Configure Scrapoxy

Create configuration

To create a new configuration, use:

scrapoxy init conf.json

Multi-Providers Example configuration

This command creates a configuration example, with 4 providers:

{
      "commander": {
          "password": "CHANGE_THIS_PASSWORD"
      },
      "instance": {
          "port": 3128,
          "scaling": {
              "min": 1,
              "max": 2
          }
      },
      "providers": [
          {
              "type": "awsec2",
              "accessKeyId": "YOUR ACCESS KEY ID",
              "secretAccessKey": "YOUR SECRET ACCESS KEY",
              "region": "YOUR REGION (could be: eu-west-1)",
              "instance": {
                  "InstanceType": "t1.micro",
                  "ImageId": "ami-c74d0db4",
                  "SecurityGroups": [
                      "forward-proxy"
                  ]
              }
          },
          {
              "type": "ovhcloud",
              "endpoint": "YOUR ENDPOINT (could be: ovh-eu)",
              "appKey": "YOUR APP KEY",
              "appSecret": "YOUR APP SECRET",
              "consumerKey": "YOUR CONSUMER KEY",
              "serviceId": "YOUR SERVICE ID",
              "region": "YOUR REGION (could be: BHS1, GRA1 or SBG1)",
              "sshKeyName": "YOUR SSH KEY (could be: mykey)",
              "flavorName": "vps-ssd-1",
              "snapshotName": "YOUR SNAPSHOT NAME (could be: forward-proxy)"
          },
          {
              "type": "digitalocean",
              "token": "YOUR PERSONAL TOKEN",
              "region": "YOUR REGION (could be: lon1)",
              "size": "s-1vcpu-1gb (previous: 512mb)",
              "sshKeyName": "YOUR SSH KEY (could be: mykey)",
              "imageName": "YOUR SNAPSHOT NAME (could be: forward-proxy)",
              "tags": "YOUR TAGS SEPARATED BY A COMMA (could be: proxy,instance)"
          },
          {
              "type": "vscale",
              "token": "YOUR PERSONAL TOKEN",
              "region": "YOUR REGION (could be: msk0, spb0)",
              "imageName": "YOUR SNAPSHOT NAME (could be: forward-proxy)",
              "sshKeyName": "YOUR SSH KEY (could be: mykey)",
              "plan": "YOUR PLAN (could be: small)"
          }
      ]
}

Options: commander

Option Default value Description
port 8889 TCP port of the REST API
password none Password to access to the commander

Options: instance

Option Default value Description
port none TCP port of your instance (example: 3128)
username none Credentials if your proxy instance needs them (optional)
password none Credentials if your proxy instance needs them (optional)
scaling none see instance / scaling
checkDelay 10000 (in ms) Scrapoxy requests the status of instances to the provider, every X ms
checkAliveDelay 20000 (in ms) Scrapoxy pings instances every X ms
stopIfCrashedDelay 120000 (in ms) Scrapoxy restarts an instance if it has been dead for X ms
autorestart none see instance / autorestart

Options: instance / autorestart

Scrapoxy randomly restarts instance to change the IP address.
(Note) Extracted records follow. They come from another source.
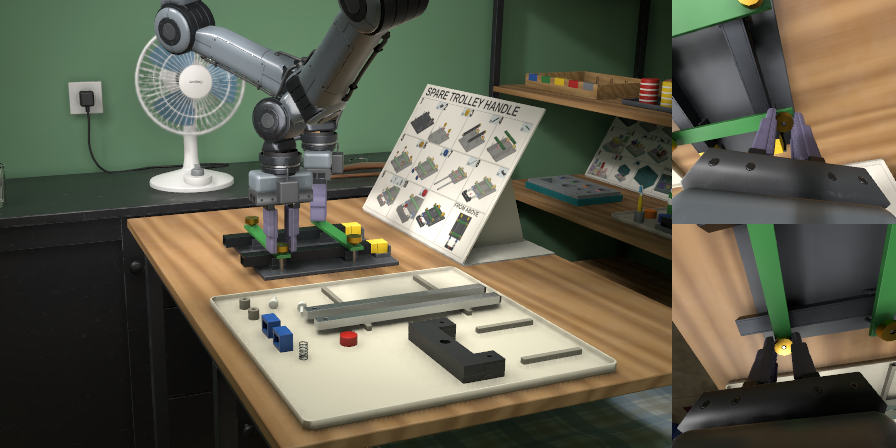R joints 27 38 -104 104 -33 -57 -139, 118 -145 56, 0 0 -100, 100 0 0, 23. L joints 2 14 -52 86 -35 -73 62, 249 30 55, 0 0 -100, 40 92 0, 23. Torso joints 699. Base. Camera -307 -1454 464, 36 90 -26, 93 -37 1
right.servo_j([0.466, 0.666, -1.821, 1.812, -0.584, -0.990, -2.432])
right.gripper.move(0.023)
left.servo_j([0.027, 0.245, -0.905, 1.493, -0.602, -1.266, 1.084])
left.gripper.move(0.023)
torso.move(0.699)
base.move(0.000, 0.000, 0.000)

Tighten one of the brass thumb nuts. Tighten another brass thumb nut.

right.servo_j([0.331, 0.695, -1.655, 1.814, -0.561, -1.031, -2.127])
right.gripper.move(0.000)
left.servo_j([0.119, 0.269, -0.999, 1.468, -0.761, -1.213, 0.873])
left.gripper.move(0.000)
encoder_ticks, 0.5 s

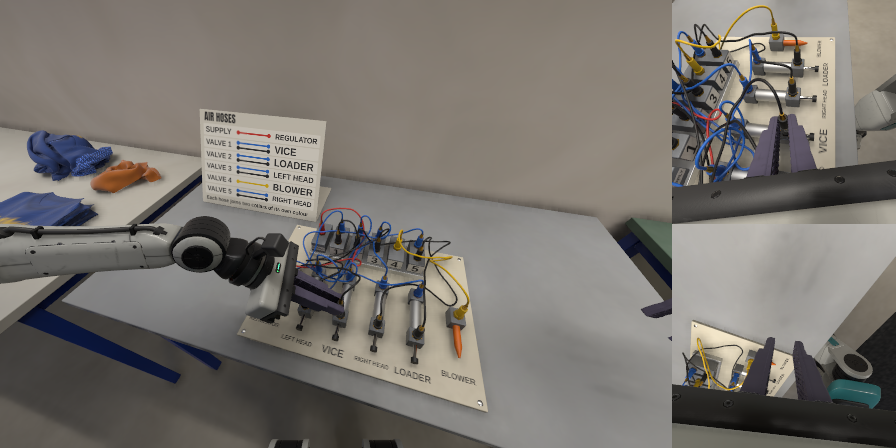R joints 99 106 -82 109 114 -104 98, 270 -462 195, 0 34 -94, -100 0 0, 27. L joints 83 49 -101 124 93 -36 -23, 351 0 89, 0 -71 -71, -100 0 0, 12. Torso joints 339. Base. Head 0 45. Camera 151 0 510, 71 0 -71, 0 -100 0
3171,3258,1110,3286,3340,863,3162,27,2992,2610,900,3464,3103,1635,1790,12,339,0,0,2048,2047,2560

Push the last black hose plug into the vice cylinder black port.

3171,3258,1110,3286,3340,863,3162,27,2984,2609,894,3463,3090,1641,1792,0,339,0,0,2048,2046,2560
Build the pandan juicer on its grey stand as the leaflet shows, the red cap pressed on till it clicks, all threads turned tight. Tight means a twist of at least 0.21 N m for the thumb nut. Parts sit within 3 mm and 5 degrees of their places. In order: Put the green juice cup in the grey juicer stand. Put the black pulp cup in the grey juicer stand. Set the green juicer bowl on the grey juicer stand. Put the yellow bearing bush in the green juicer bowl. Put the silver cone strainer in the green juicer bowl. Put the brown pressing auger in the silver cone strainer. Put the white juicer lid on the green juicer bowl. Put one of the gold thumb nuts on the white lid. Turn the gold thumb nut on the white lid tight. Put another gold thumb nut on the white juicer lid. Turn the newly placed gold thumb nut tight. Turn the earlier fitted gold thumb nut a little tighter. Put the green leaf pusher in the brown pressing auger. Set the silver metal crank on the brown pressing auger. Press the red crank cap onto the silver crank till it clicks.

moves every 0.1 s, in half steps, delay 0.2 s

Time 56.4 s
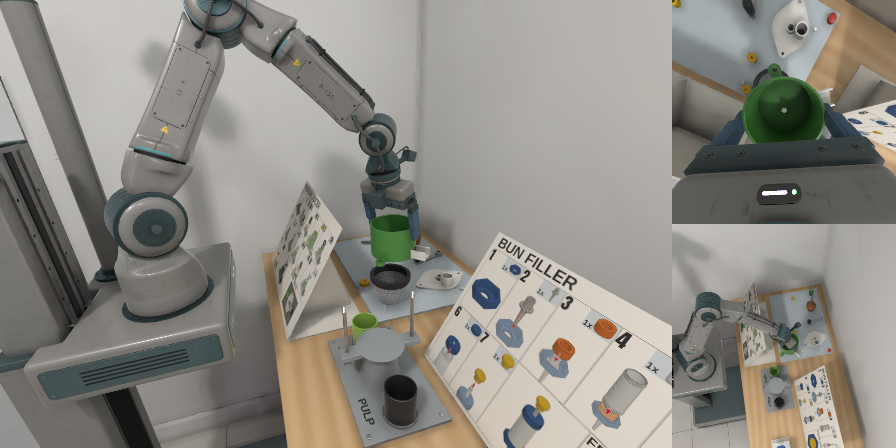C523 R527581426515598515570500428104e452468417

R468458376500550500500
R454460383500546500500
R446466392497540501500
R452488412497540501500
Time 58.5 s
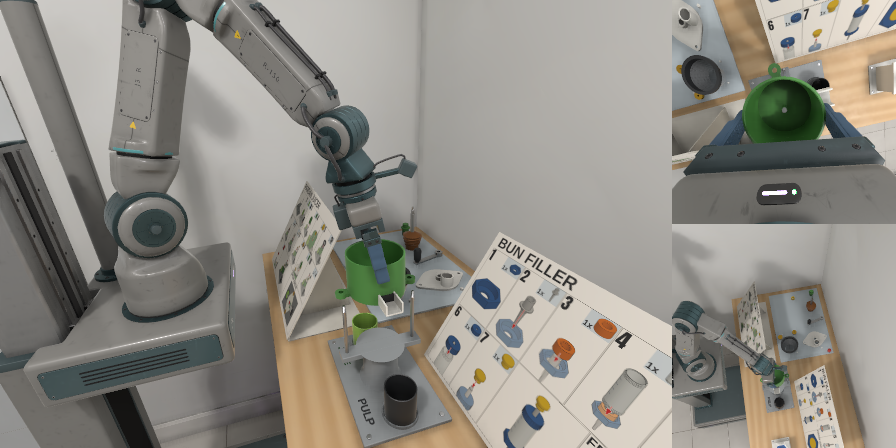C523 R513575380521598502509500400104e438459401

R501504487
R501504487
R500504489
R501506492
The delay is between minDelay and maxDelay.

Option Default value Description
minDelay 3600000 (in ms) Minimum delay
maxDelay 43200000 (in ms) Maximum delay

Options: instance / scaling

Option Default value Description
min none The desired count of instances when Scrapoxy is asleep
max none The desired count of instances when Scrapoxy is awake
required none The count of actual instances
downscaleDelay 600000 (in ms) Time to wait to remove unused instances when Scrapoxy is not in use

Options: logs

Option Default value Description
path none If specified, writes all logs in a dated file

Options: providers

Providers is an array of provider. It can contains multiple providers:

Options: proxy

Option Default value Description
port 8888 TCP port of Scrapoxy
auth none see proxy / auth (optional)
domains_allowed [] Whitelisted domains: only URLs with this domains are allowed (ignored if empty)
domains_forbidden [] Blacklisted domains: URLs with this domains are rejected (ignored if empty)
mitm False see man in the middle (optional)

Options: proxy / auth

Option Default value Description
username none Credentials if your Scrapoxy needs them
password none Credentials if your Scrapoxy needs them

Options: proxy / mitm

Option Default value Description
cert_filename none Public key filename for MITM certificate (scrapoxy has a default one)
key_filename none Private key filename for MITM certificate (scrapoxy has a default one)

Options: stats

Option Default value Description
retention 86400000 (in ms) Duration of statistics retention
samplingDelay 1000 (in ms) Get stats every X ms